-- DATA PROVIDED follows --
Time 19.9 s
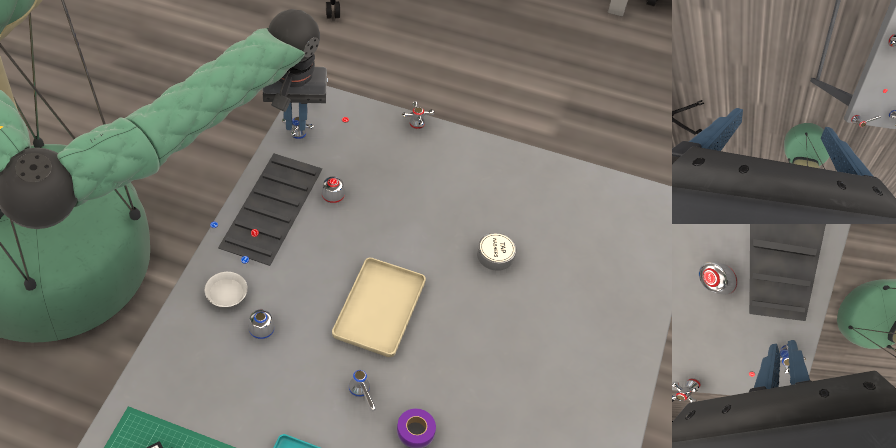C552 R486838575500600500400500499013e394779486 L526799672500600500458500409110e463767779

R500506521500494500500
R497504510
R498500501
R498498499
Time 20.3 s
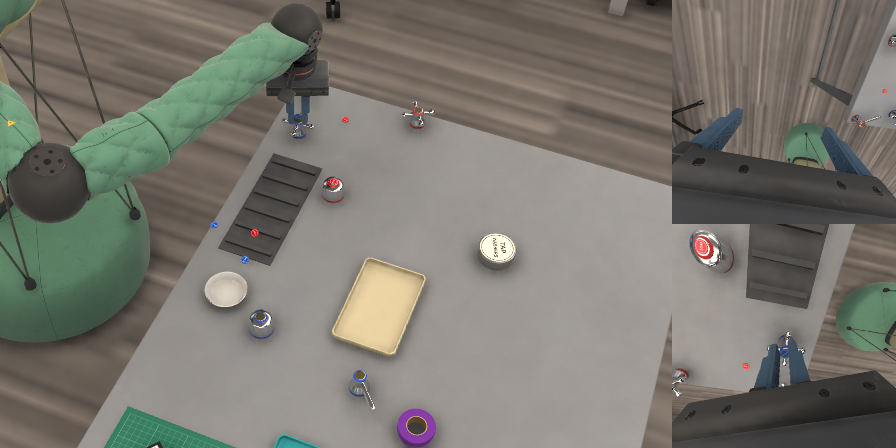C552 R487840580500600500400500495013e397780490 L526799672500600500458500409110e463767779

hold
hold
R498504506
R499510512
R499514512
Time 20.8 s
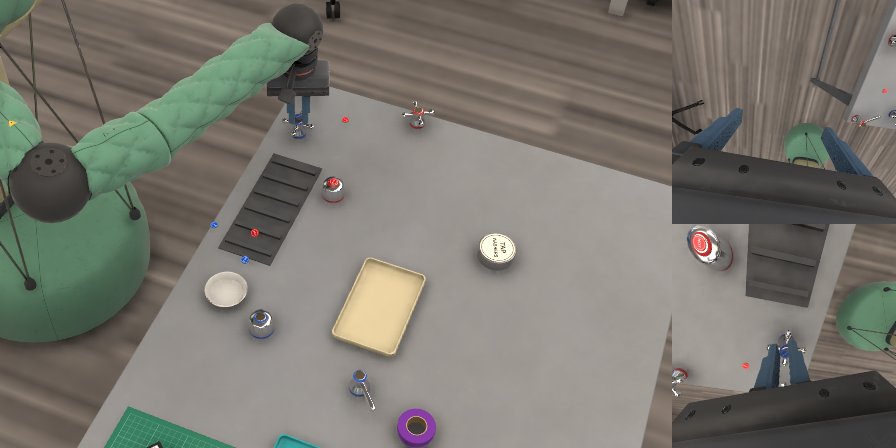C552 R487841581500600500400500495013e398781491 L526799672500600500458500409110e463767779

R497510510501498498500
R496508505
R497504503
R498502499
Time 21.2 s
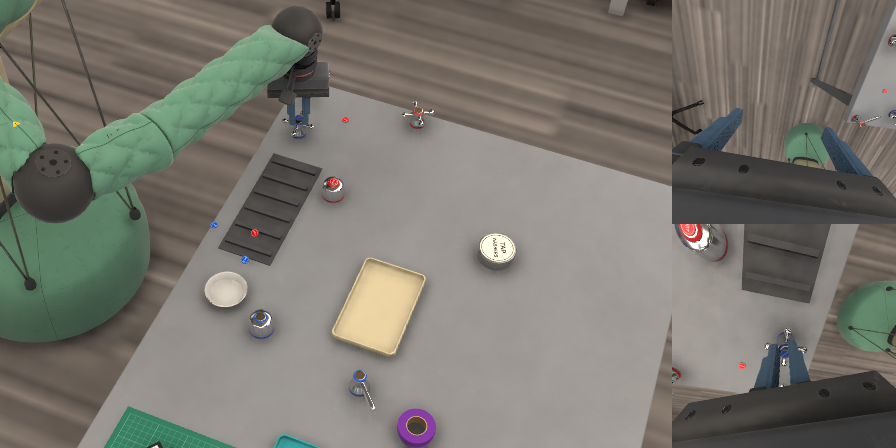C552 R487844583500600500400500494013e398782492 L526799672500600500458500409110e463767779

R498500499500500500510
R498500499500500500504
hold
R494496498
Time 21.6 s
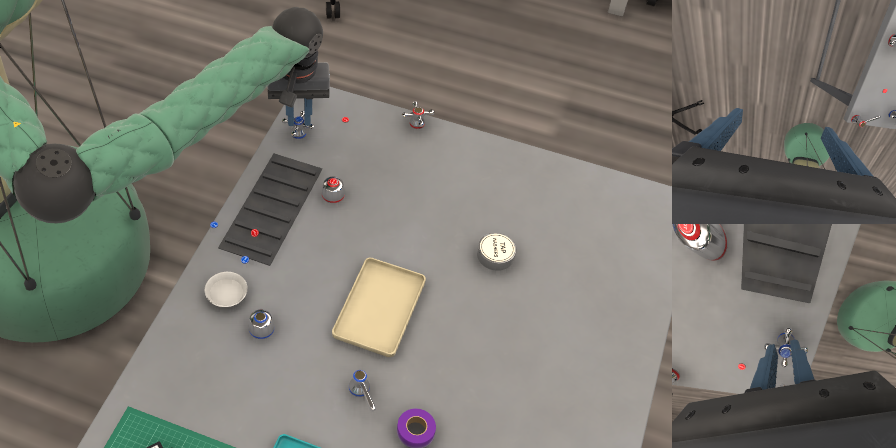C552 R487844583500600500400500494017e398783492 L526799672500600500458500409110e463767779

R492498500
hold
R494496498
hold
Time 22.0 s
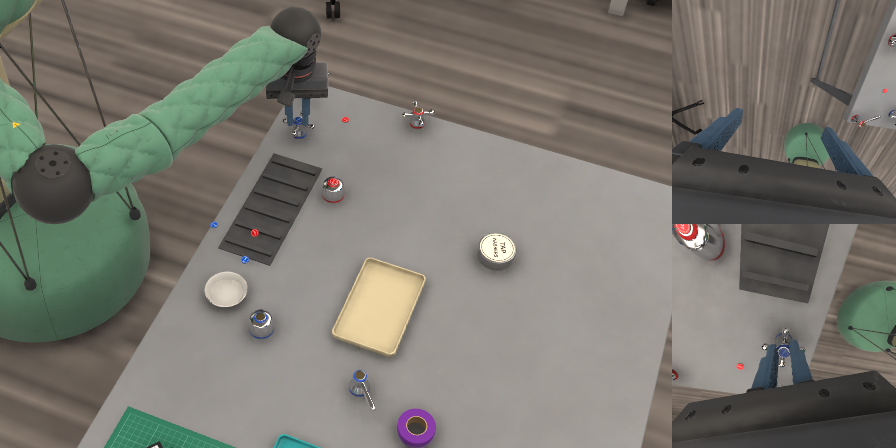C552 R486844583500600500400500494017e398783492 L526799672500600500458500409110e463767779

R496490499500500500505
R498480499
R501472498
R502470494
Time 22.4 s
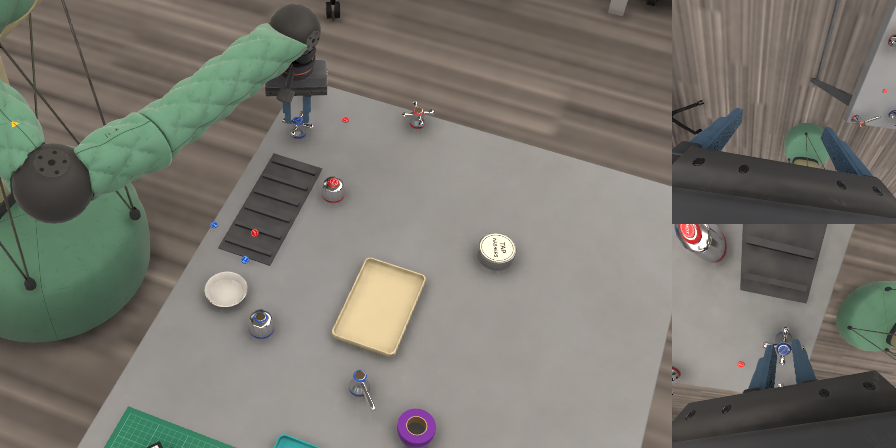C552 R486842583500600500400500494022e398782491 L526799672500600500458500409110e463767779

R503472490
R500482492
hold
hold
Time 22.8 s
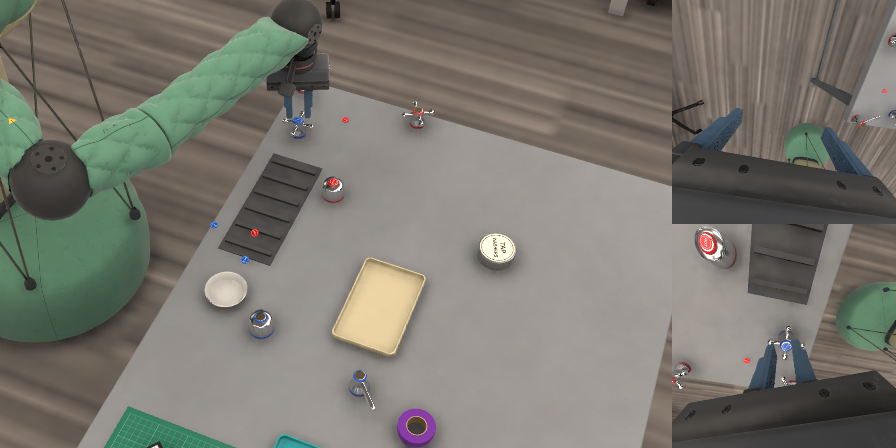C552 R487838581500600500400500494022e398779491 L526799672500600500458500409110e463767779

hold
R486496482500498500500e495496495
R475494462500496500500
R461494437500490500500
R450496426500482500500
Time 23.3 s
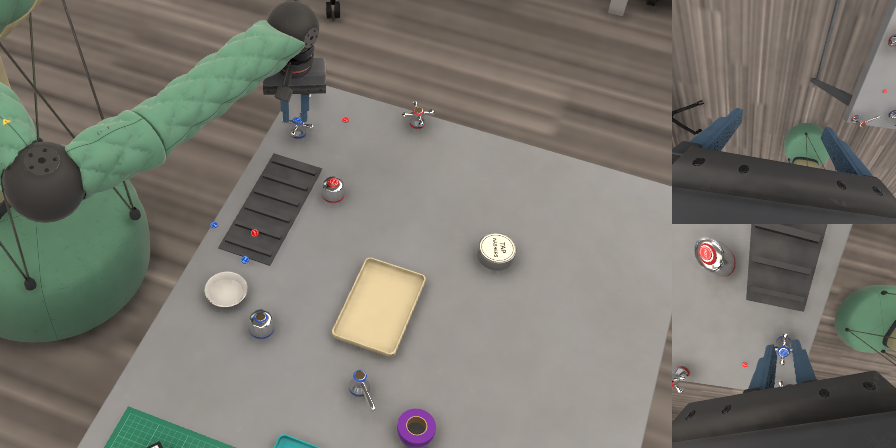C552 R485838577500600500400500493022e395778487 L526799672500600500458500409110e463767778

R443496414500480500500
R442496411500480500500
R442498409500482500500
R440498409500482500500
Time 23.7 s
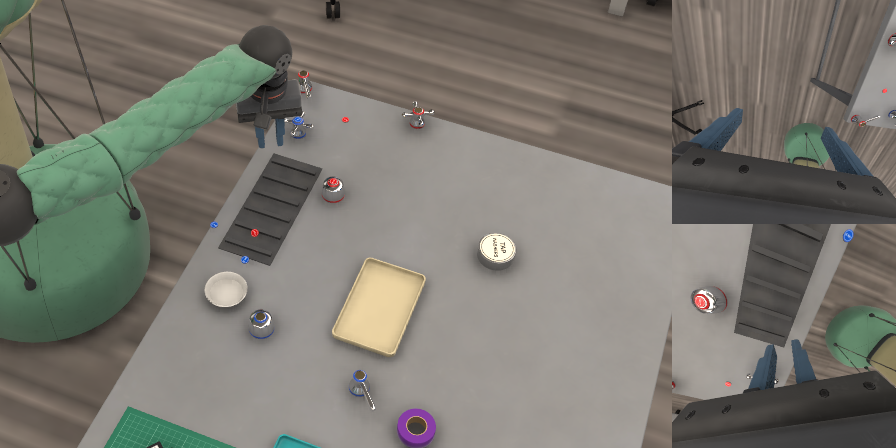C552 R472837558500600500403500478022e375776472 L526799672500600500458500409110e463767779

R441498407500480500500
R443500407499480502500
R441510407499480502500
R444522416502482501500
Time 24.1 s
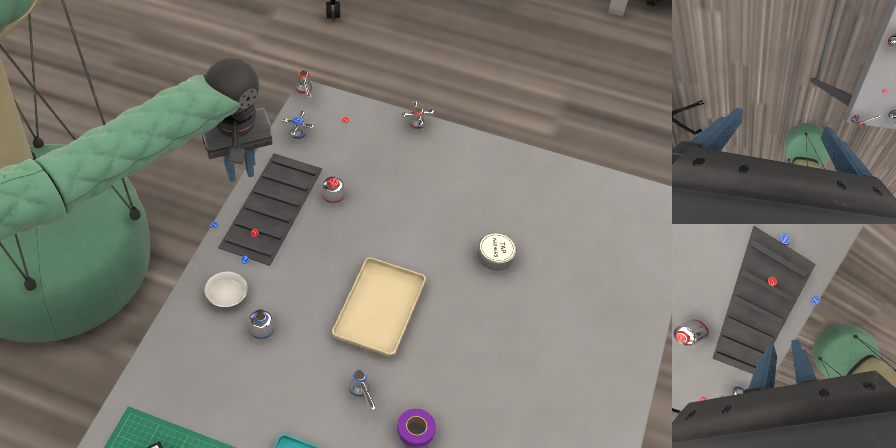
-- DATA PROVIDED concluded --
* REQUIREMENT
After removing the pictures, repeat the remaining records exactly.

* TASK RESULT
Time 19.9 s
C552 R486838575500600500400500499013e394779486 L526799672500600500458500409110e463767779

R500506521500494500500
R497504510
R498500501
R498498499
Time 20.3 s
C552 R487840580500600500400500495013e397780490 L526799672500600500458500409110e463767779

hold
hold
R498504506
R499510512
R499514512
Time 20.8 s
C552 R487841581500600500400500495013e398781491 L526799672500600500458500409110e463767779

R497510510501498498500
R496508505
R497504503
R498502499
Time 21.2 s
C552 R487844583500600500400500494013e398782492 L526799672500600500458500409110e463767779

R498500499500500500510
R498500499500500500504
hold
R494496498
Time 21.6 s
C552 R487844583500600500400500494017e398783492 L526799672500600500458500409110e463767779

R492498500
hold
R494496498
hold
Time 22.0 s
C552 R486844583500600500400500494017e398783492 L526799672500600500458500409110e463767779

R496490499500500500505
R498480499
R501472498
R502470494
Time 22.4 s
C552 R486842583500600500400500494022e398782491 L526799672500600500458500409110e463767779

R503472490
R500482492
hold
hold
Time 22.8 s
C552 R487838581500600500400500494022e398779491 L526799672500600500458500409110e463767779

hold
R486496482500498500500e495496495
R475494462500496500500
R461494437500490500500
R450496426500482500500
Time 23.3 s
C552 R485838577500600500400500493022e395778487 L526799672500600500458500409110e463767778

R443496414500480500500
R442496411500480500500
R442498409500482500500
R440498409500482500500
Time 23.7 s
C552 R472837558500600500403500478022e375776472 L526799672500600500458500409110e463767779

R441498407500480500500
R443500407499480502500
R441510407499480502500
R444522416502482501500
Time 24.1 s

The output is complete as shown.